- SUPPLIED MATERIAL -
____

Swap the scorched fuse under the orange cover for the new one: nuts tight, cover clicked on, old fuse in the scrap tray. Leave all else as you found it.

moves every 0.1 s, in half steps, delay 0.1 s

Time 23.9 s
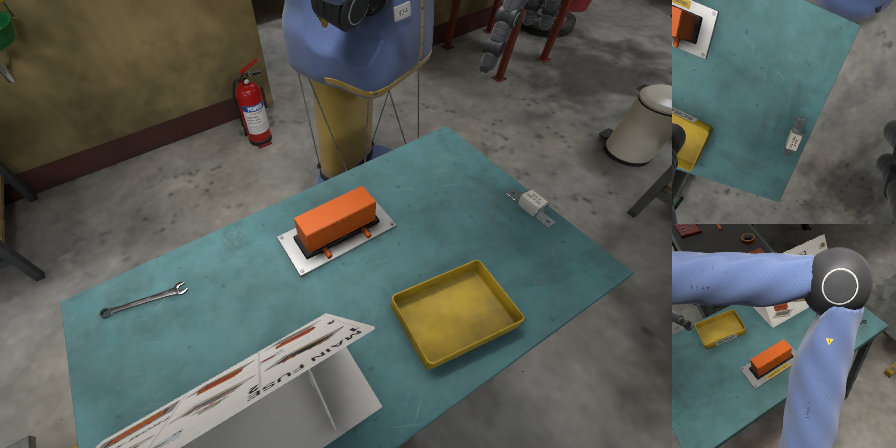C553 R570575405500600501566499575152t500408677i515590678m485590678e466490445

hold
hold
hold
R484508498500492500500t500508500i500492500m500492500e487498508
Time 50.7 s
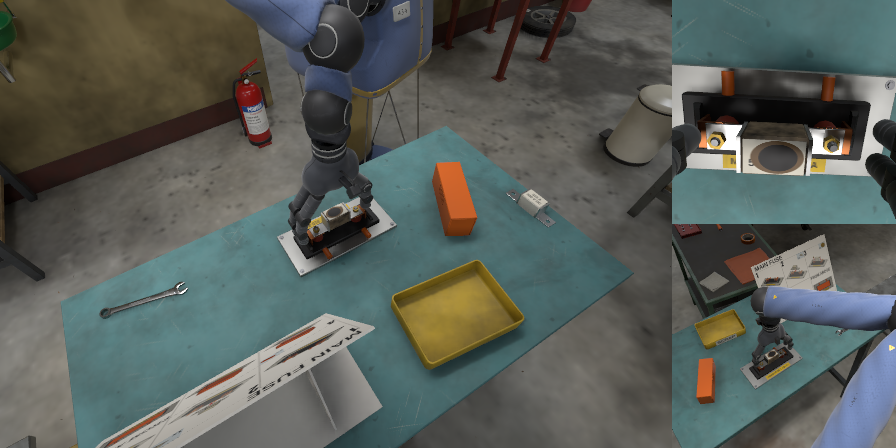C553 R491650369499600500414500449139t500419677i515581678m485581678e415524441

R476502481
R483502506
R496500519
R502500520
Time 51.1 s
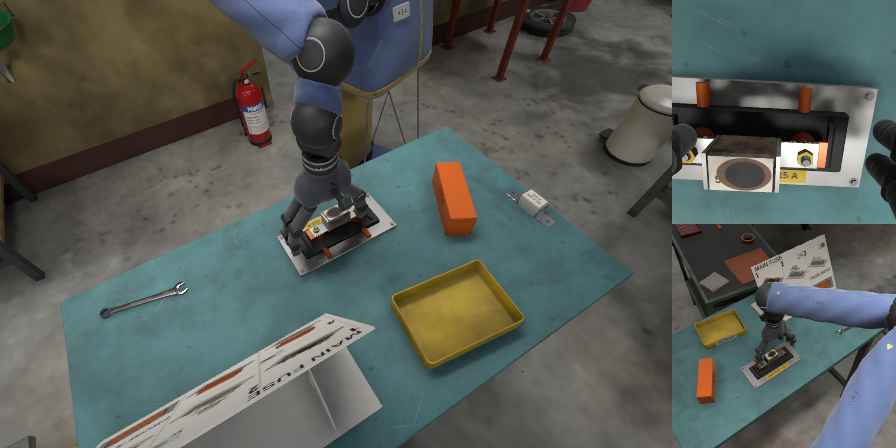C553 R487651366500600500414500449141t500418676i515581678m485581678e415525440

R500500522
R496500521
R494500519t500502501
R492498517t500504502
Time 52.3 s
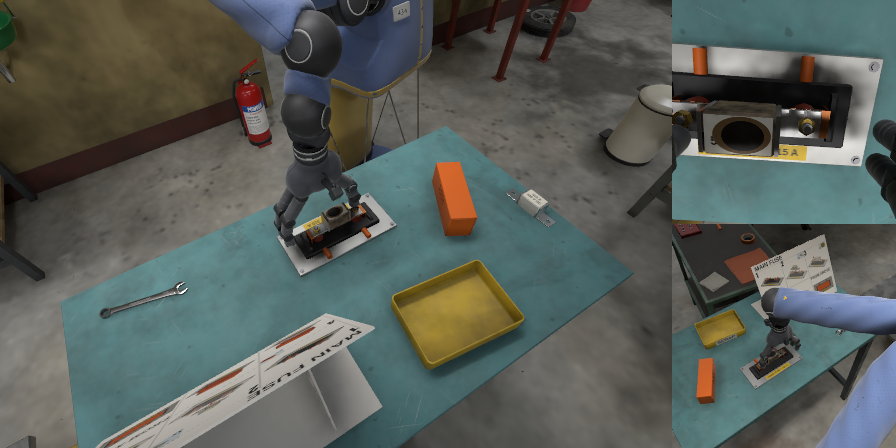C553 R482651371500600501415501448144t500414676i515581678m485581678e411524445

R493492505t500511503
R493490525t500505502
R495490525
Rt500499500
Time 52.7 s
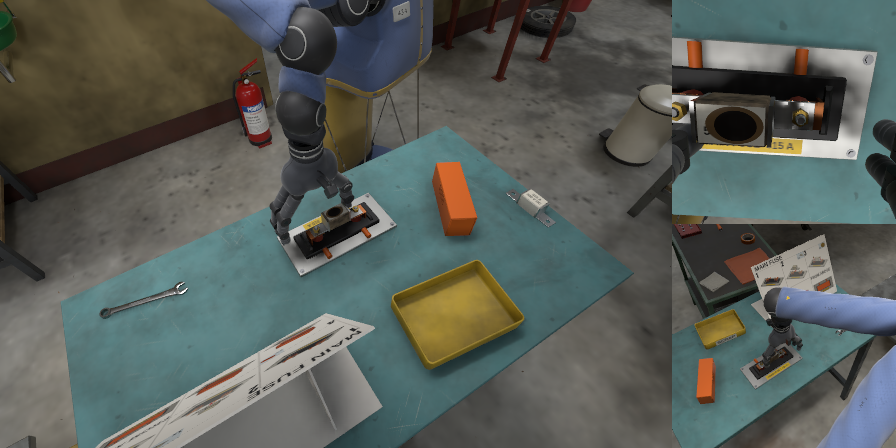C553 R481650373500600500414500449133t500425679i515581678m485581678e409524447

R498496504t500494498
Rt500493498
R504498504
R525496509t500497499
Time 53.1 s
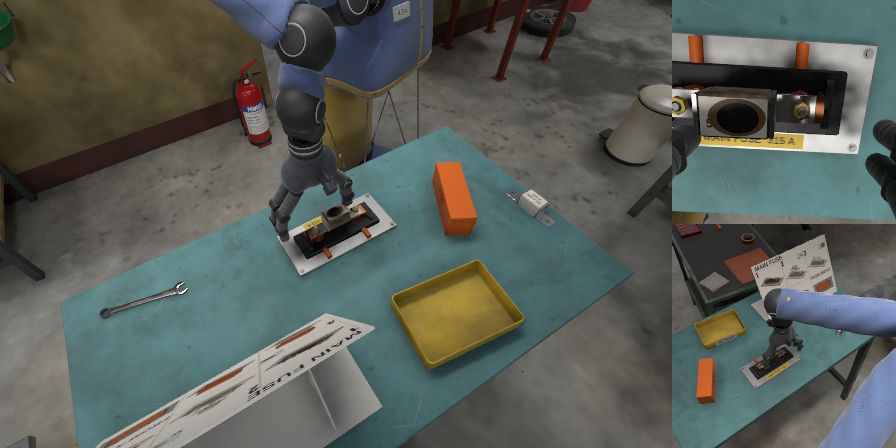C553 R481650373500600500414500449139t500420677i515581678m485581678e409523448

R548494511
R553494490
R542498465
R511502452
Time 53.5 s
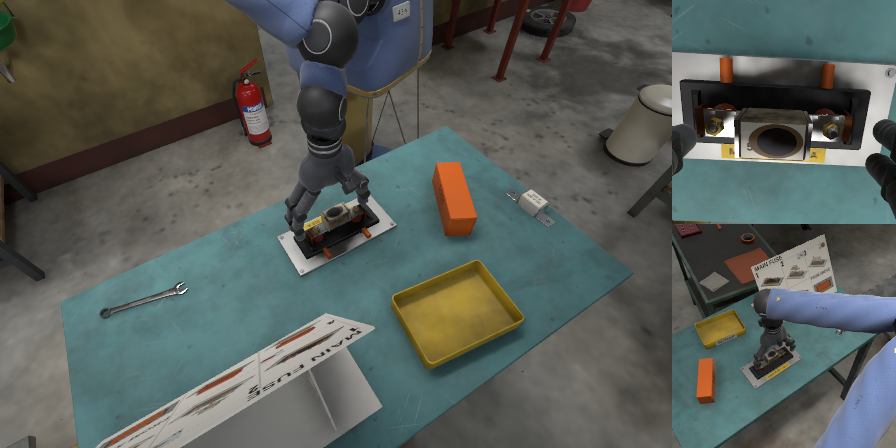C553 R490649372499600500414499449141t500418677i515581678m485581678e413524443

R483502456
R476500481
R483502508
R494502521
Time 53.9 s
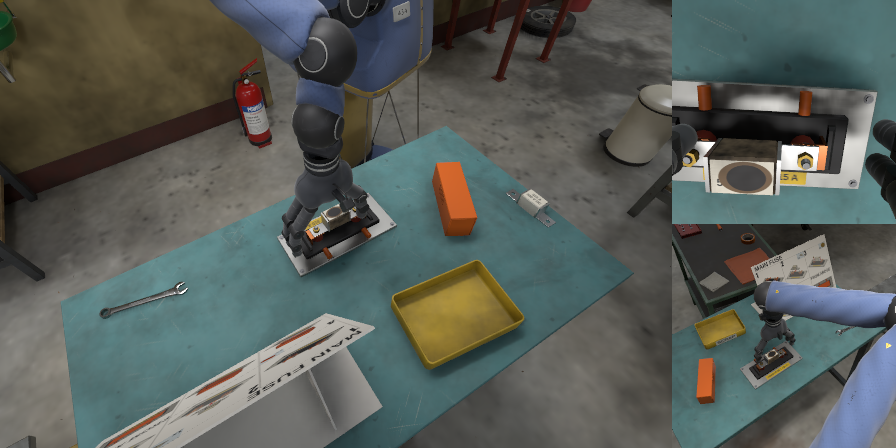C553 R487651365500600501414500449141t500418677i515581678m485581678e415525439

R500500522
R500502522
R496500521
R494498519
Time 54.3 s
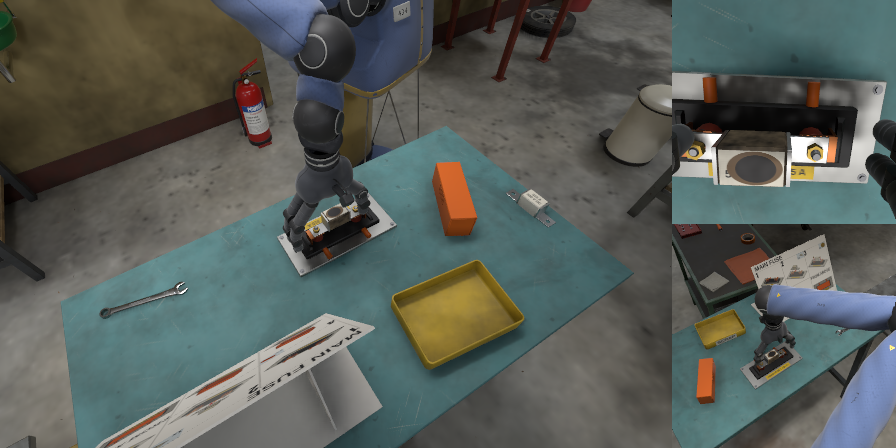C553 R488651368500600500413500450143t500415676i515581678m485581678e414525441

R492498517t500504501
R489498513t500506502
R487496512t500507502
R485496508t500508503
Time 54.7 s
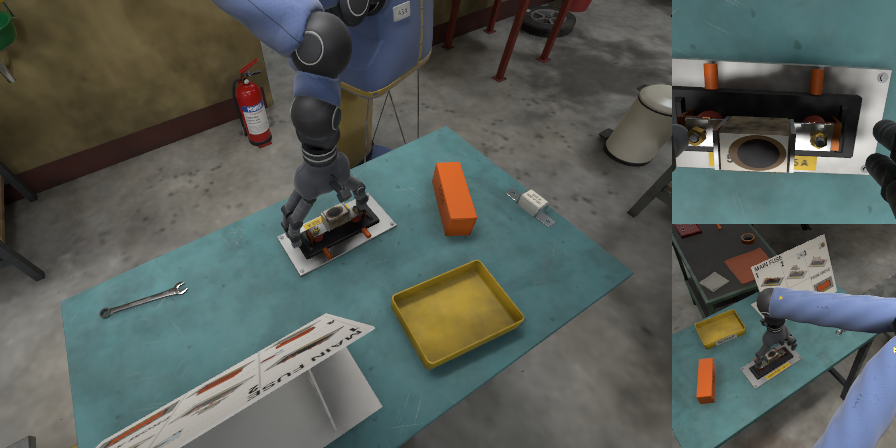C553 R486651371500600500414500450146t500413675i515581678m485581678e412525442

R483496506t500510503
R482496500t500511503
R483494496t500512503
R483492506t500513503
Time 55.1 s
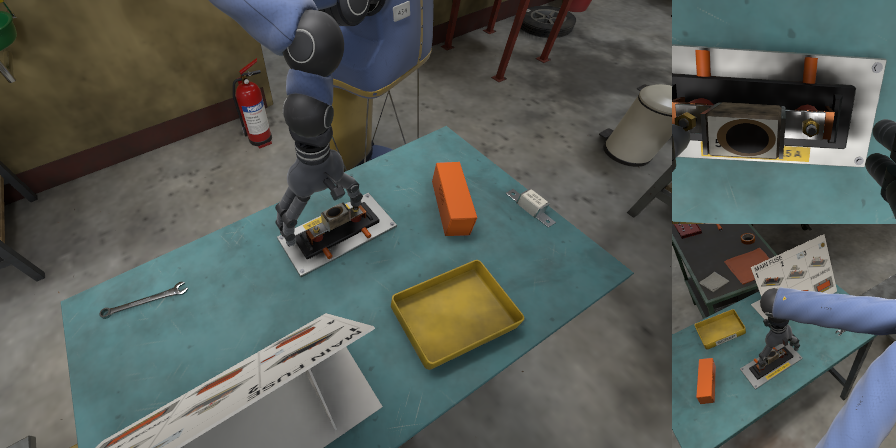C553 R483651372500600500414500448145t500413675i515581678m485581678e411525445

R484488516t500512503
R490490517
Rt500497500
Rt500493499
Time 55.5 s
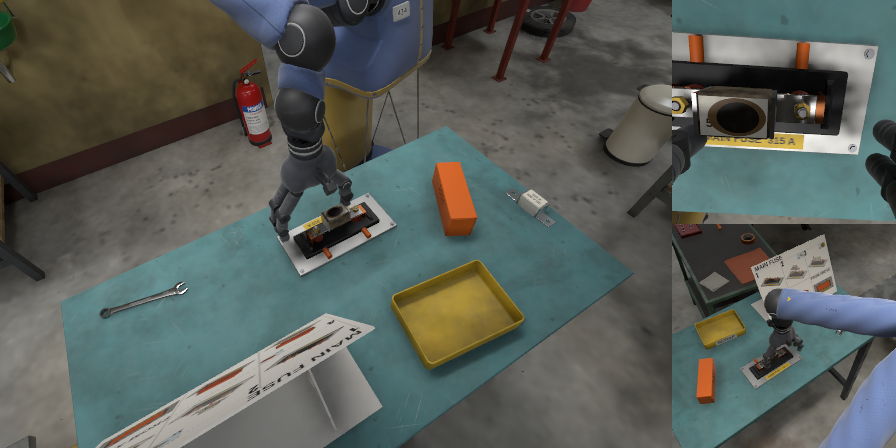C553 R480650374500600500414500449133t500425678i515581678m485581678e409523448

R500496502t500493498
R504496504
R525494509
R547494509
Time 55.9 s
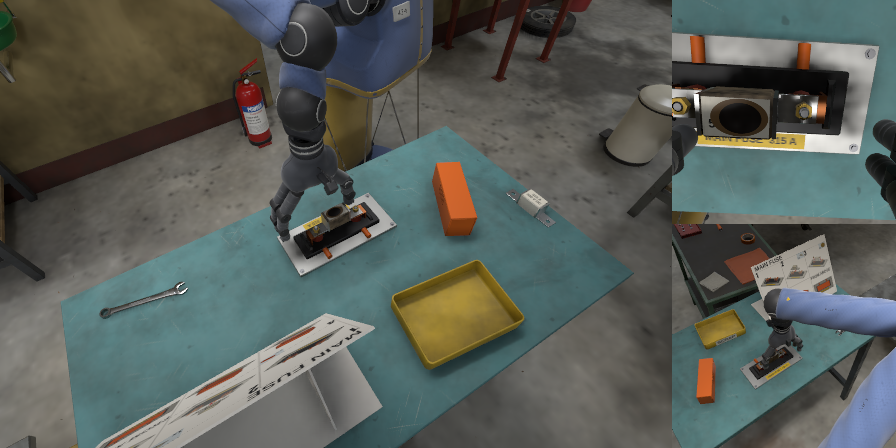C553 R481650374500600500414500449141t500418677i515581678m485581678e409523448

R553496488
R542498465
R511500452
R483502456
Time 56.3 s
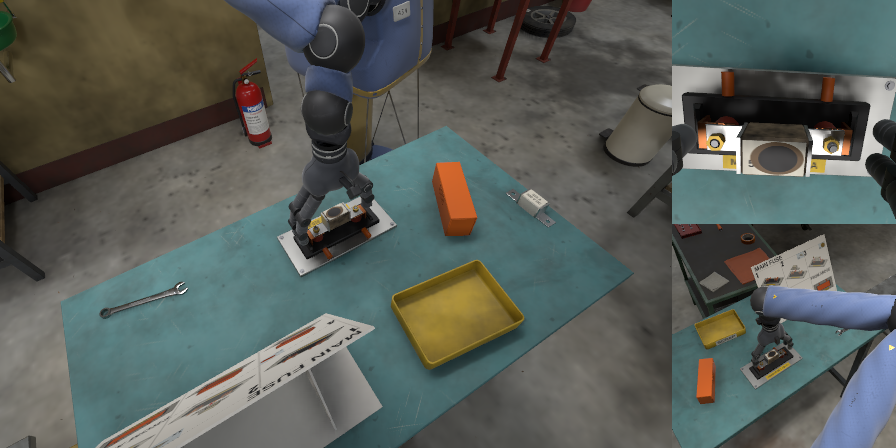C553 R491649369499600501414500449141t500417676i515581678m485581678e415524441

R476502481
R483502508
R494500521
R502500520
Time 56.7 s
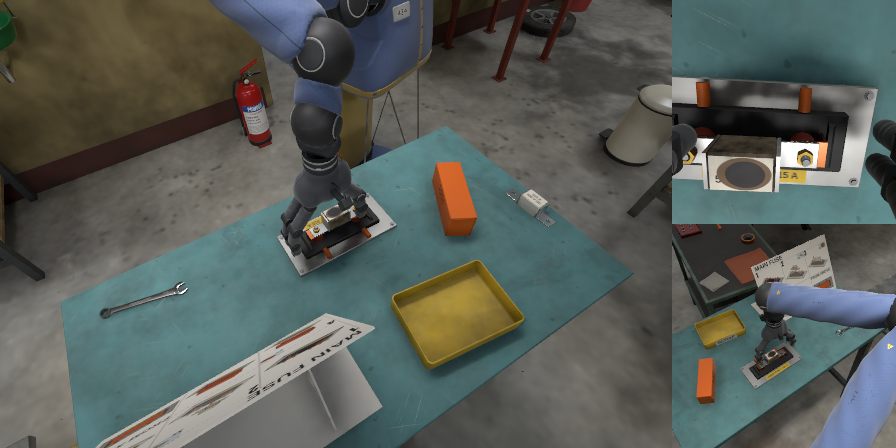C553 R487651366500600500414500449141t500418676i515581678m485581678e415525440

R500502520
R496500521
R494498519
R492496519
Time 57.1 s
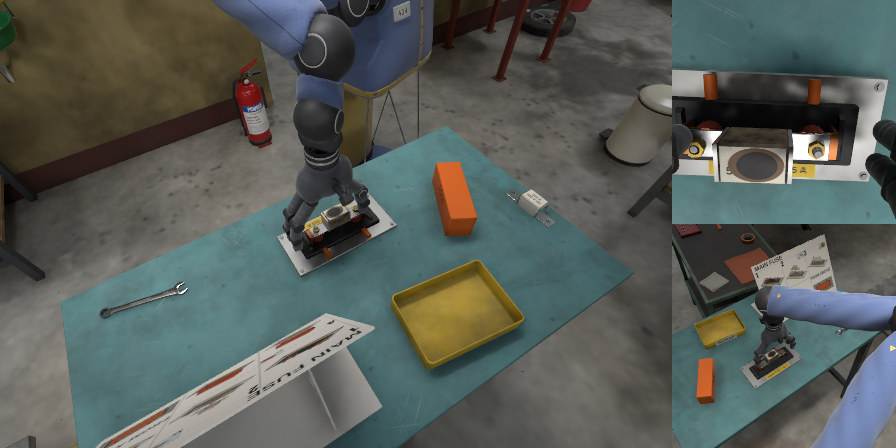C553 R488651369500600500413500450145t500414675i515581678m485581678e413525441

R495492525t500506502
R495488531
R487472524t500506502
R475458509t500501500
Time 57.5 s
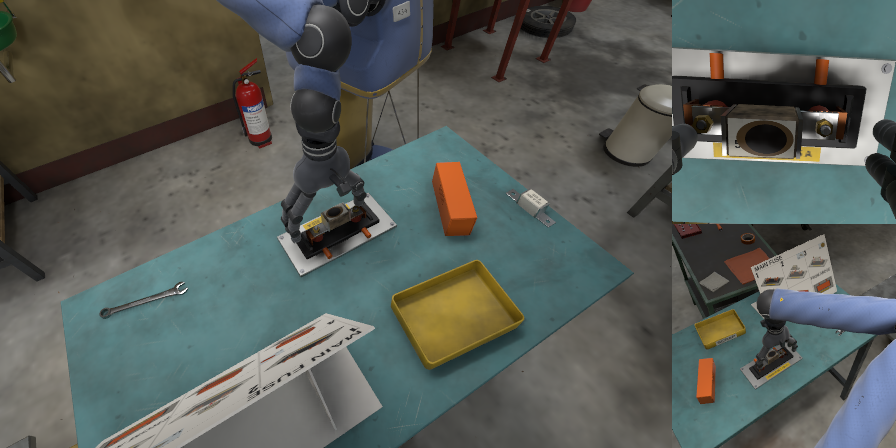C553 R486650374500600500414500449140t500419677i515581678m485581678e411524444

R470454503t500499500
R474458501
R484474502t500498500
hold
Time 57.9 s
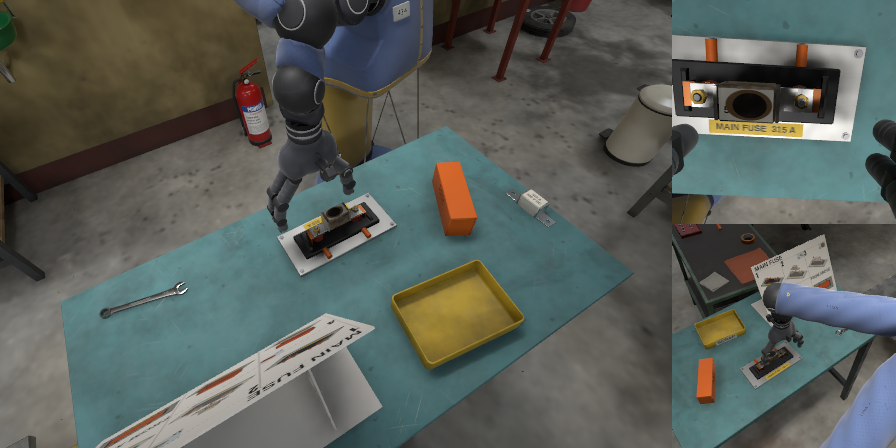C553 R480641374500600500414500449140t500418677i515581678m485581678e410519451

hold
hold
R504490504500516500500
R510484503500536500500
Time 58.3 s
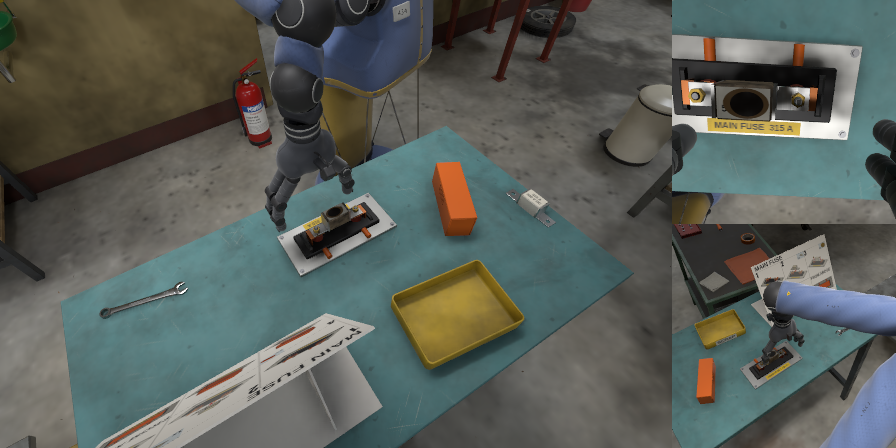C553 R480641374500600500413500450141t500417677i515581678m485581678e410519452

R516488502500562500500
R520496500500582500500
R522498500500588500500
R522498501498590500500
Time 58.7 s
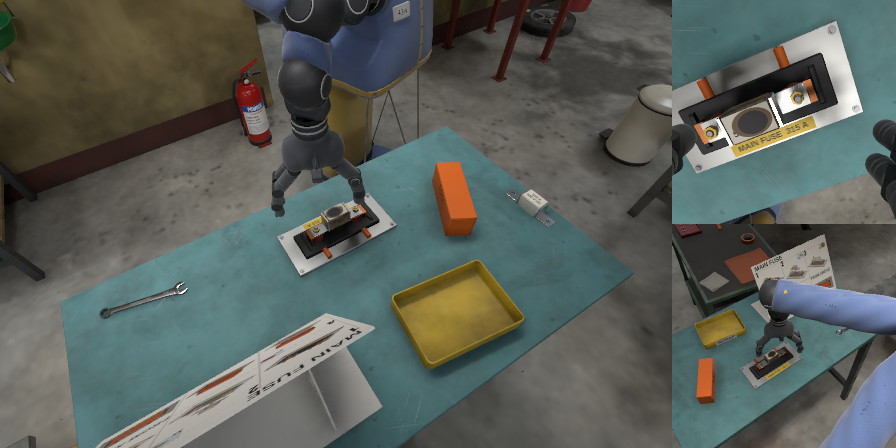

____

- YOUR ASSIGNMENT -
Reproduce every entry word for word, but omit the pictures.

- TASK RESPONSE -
Swap the scorched fuse under the orange cover for the new one: nuts tight, cover clicked on, old fuse in the scrap tray. Leave all else as you found it.

moves every 0.1 s, in half steps, delay 0.1 s

Time 23.9 s
C553 R570575405500600501566499575152t500408677i515590678m485590678e466490445

hold
hold
hold
R484508498500492500500t500508500i500492500m500492500e487498508
Time 50.7 s
C553 R491650369499600500414500449139t500419677i515581678m485581678e415524441

R476502481
R483502506
R496500519
R502500520
Time 51.1 s
C553 R487651366500600500414500449141t500418676i515581678m485581678e415525440

R500500522
R496500521
R494500519t500502501
R492498517t500504502
Time 52.3 s
C553 R482651371500600501415501448144t500414676i515581678m485581678e411524445

R493492505t500511503
R493490525t500505502
R495490525
Rt500499500
Time 52.7 s
C553 R481650373500600500414500449133t500425679i515581678m485581678e409524447

R498496504t500494498
Rt500493498
R504498504
R525496509t500497499
Time 53.1 s
C553 R481650373500600500414500449139t500420677i515581678m485581678e409523448

R548494511
R553494490
R542498465
R511502452
Time 53.5 s
C553 R490649372499600500414499449141t500418677i515581678m485581678e413524443

R483502456
R476500481
R483502508
R494502521
Time 53.9 s
C553 R487651365500600501414500449141t500418677i515581678m485581678e415525439

R500500522
R500502522
R496500521
R494498519
Time 54.3 s
C553 R488651368500600500413500450143t500415676i515581678m485581678e414525441

R492498517t500504501
R489498513t500506502
R487496512t500507502
R485496508t500508503
Time 54.7 s
C553 R486651371500600500414500450146t500413675i515581678m485581678e412525442

R483496506t500510503
R482496500t500511503
R483494496t500512503
R483492506t500513503
Time 55.1 s
C553 R483651372500600500414500448145t500413675i515581678m485581678e411525445

R484488516t500512503
R490490517
Rt500497500
Rt500493499
Time 55.5 s
C553 R480650374500600500414500449133t500425678i515581678m485581678e409523448

R500496502t500493498
R504496504
R525494509
R547494509
Time 55.9 s
C553 R481650374500600500414500449141t500418677i515581678m485581678e409523448

R553496488
R542498465
R511500452
R483502456
Time 56.3 s
C553 R491649369499600501414500449141t500417676i515581678m485581678e415524441

R476502481
R483502508
R494500521
R502500520
Time 56.7 s
C553 R487651366500600500414500449141t500418676i515581678m485581678e415525440

R500502520
R496500521
R494498519
R492496519
Time 57.1 s
C553 R488651369500600500413500450145t500414675i515581678m485581678e413525441

R495492525t500506502
R495488531
R487472524t500506502
R475458509t500501500
Time 57.5 s
C553 R486650374500600500414500449140t500419677i515581678m485581678e411524444

R470454503t500499500
R474458501
R484474502t500498500
hold
Time 57.9 s
C553 R480641374500600500414500449140t500418677i515581678m485581678e410519451

hold
hold
R504490504500516500500
R510484503500536500500
Time 58.3 s
C553 R480641374500600500413500450141t500417677i515581678m485581678e410519452

R516488502500562500500
R520496500500582500500
R522498500500588500500
R522498501498590500500
Time 58.7 s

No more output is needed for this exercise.